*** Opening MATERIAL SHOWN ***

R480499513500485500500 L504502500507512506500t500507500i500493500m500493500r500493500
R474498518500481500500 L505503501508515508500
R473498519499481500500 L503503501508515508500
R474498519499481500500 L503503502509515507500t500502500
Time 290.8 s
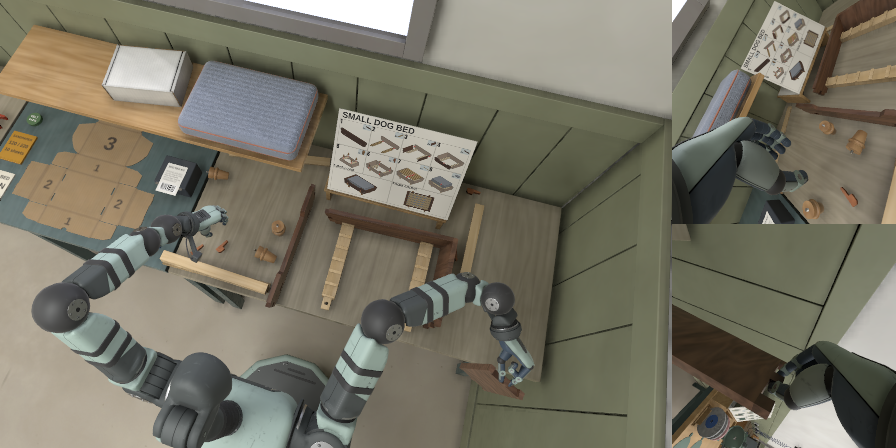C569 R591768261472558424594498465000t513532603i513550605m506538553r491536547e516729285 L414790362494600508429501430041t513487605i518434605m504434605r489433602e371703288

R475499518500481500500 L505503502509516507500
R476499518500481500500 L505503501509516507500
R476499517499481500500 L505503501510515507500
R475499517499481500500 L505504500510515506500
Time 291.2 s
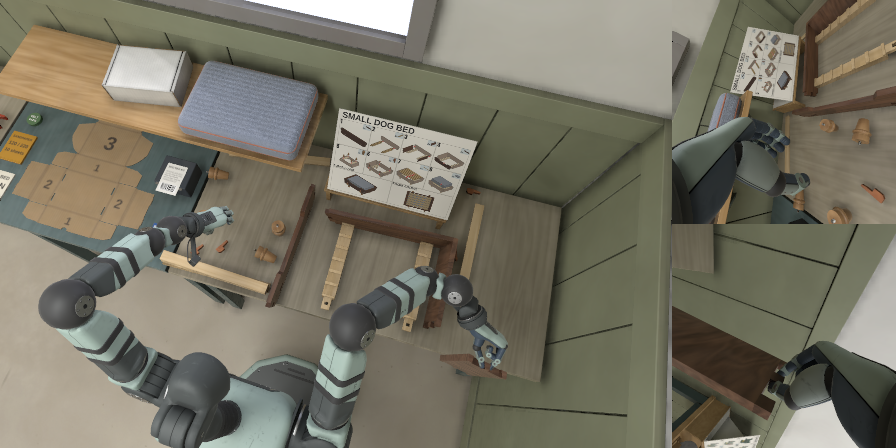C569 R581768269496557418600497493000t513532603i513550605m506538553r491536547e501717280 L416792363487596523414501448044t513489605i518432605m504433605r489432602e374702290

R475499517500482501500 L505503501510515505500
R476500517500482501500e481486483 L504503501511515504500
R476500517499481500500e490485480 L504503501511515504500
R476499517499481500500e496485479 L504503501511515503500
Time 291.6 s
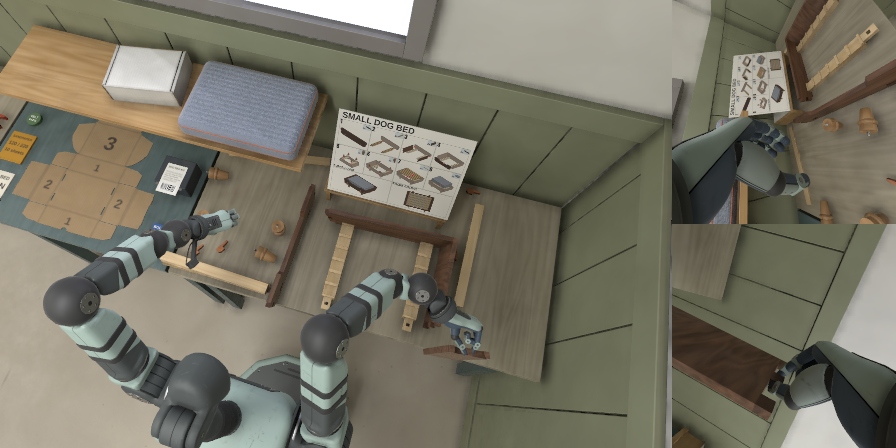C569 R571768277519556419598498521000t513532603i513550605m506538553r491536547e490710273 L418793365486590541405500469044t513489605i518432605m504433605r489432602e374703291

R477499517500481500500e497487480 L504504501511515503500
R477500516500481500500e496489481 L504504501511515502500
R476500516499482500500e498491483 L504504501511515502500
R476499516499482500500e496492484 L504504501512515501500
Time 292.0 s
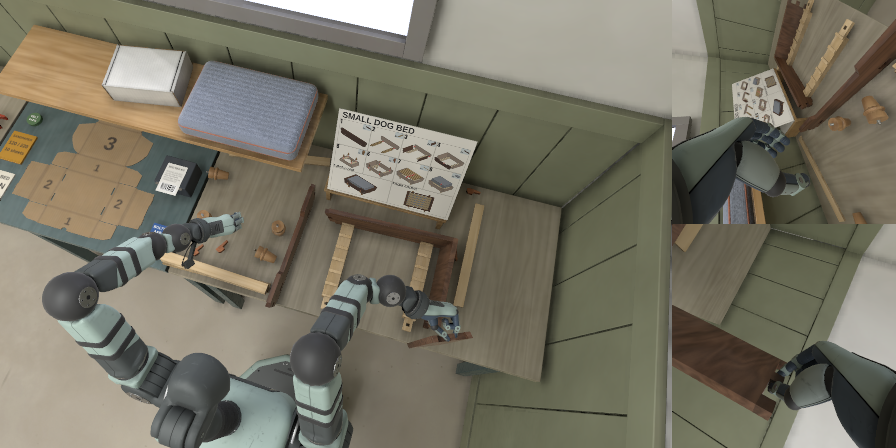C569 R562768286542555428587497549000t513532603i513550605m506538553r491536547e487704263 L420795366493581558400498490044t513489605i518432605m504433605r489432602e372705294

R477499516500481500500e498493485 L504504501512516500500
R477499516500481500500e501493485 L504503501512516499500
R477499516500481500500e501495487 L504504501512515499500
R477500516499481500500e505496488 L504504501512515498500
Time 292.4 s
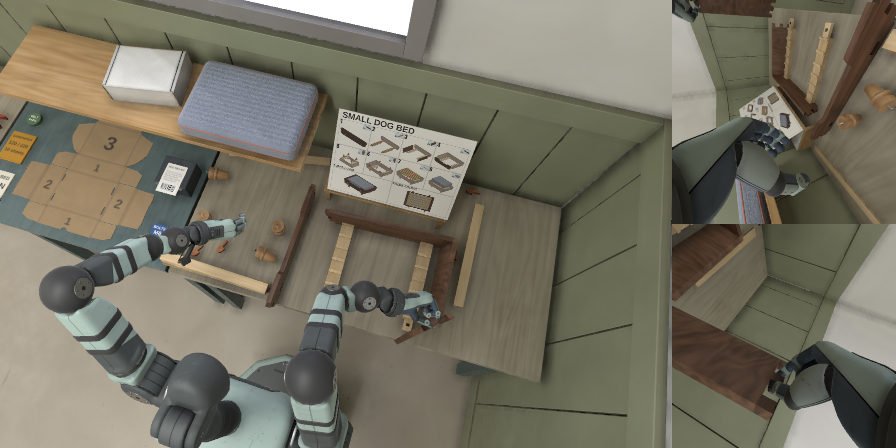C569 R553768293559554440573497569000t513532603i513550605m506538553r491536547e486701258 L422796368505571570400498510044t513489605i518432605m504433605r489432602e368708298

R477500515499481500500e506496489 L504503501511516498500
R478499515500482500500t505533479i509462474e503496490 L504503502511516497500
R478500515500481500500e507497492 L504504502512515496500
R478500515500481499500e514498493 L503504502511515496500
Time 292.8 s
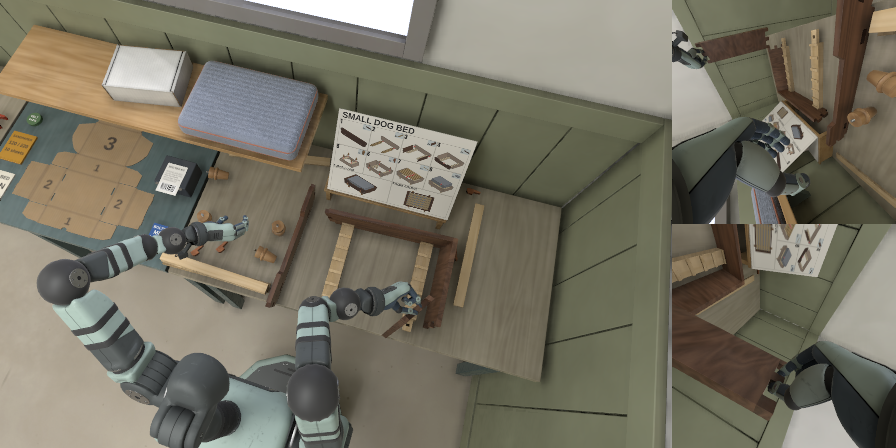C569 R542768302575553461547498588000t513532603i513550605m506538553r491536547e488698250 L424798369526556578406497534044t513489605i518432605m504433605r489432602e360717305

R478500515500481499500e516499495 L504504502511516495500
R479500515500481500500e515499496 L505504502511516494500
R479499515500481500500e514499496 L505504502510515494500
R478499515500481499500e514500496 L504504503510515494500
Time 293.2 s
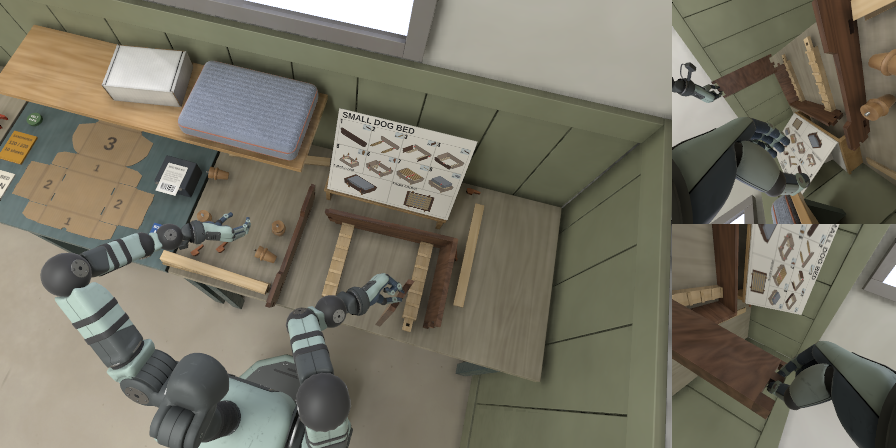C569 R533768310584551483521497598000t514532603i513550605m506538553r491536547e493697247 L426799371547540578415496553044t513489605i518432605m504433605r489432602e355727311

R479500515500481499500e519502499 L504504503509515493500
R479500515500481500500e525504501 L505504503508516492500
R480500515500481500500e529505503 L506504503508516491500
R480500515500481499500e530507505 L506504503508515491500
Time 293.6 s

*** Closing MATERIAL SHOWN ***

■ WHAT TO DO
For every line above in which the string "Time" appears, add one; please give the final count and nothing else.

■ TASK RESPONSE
8